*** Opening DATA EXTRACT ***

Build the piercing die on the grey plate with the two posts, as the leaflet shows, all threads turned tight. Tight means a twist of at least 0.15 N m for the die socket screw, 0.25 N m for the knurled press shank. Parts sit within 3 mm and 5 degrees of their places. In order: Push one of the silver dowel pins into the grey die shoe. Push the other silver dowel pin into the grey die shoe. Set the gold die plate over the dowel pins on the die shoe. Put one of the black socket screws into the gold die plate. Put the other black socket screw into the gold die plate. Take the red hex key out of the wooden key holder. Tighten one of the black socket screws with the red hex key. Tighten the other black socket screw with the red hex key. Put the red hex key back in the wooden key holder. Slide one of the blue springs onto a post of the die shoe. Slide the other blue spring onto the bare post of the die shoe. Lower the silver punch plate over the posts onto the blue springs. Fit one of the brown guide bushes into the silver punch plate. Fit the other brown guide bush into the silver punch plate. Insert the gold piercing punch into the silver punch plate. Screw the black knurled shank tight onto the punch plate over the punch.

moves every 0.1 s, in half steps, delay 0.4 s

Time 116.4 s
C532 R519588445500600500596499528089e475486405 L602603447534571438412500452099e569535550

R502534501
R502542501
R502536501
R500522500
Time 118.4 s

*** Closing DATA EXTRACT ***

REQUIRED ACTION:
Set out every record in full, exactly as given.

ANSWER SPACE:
Build the piercing die on the grey plate with the two posts, as the leaflet shows, all threads turned tight. Tight means a twist of at least 0.15 N m for the die socket screw, 0.25 N m for the knurled press shank. Parts sit within 3 mm and 5 degrees of their places. In order: Push one of the silver dowel pins into the grey die shoe. Push the other silver dowel pin into the grey die shoe. Set the gold die plate over the dowel pins on the die shoe. Put one of the black socket screws into the gold die plate. Put the other black socket screw into the gold die plate. Take the red hex key out of the wooden key holder. Tighten one of the black socket screws with the red hex key. Tighten the other black socket screw with the red hex key. Put the red hex key back in the wooden key holder. Slide one of the blue springs onto a post of the die shoe. Slide the other blue spring onto the bare post of the die shoe. Lower the silver punch plate over the posts onto the blue springs. Fit one of the brown guide bushes into the silver punch plate. Fit the other brown guide bush into the silver punch plate. Insert the gold piercing punch into the silver punch plate. Screw the black knurled shank tight onto the punch plate over the punch.

moves every 0.1 s, in half steps, delay 0.4 s

Time 116.4 s
C532 R519588445500600500596499528089e475486405 L602603447534571438412500452099e569535550

R502534501
R502542501
R502536501
R500522500
Time 118.4 s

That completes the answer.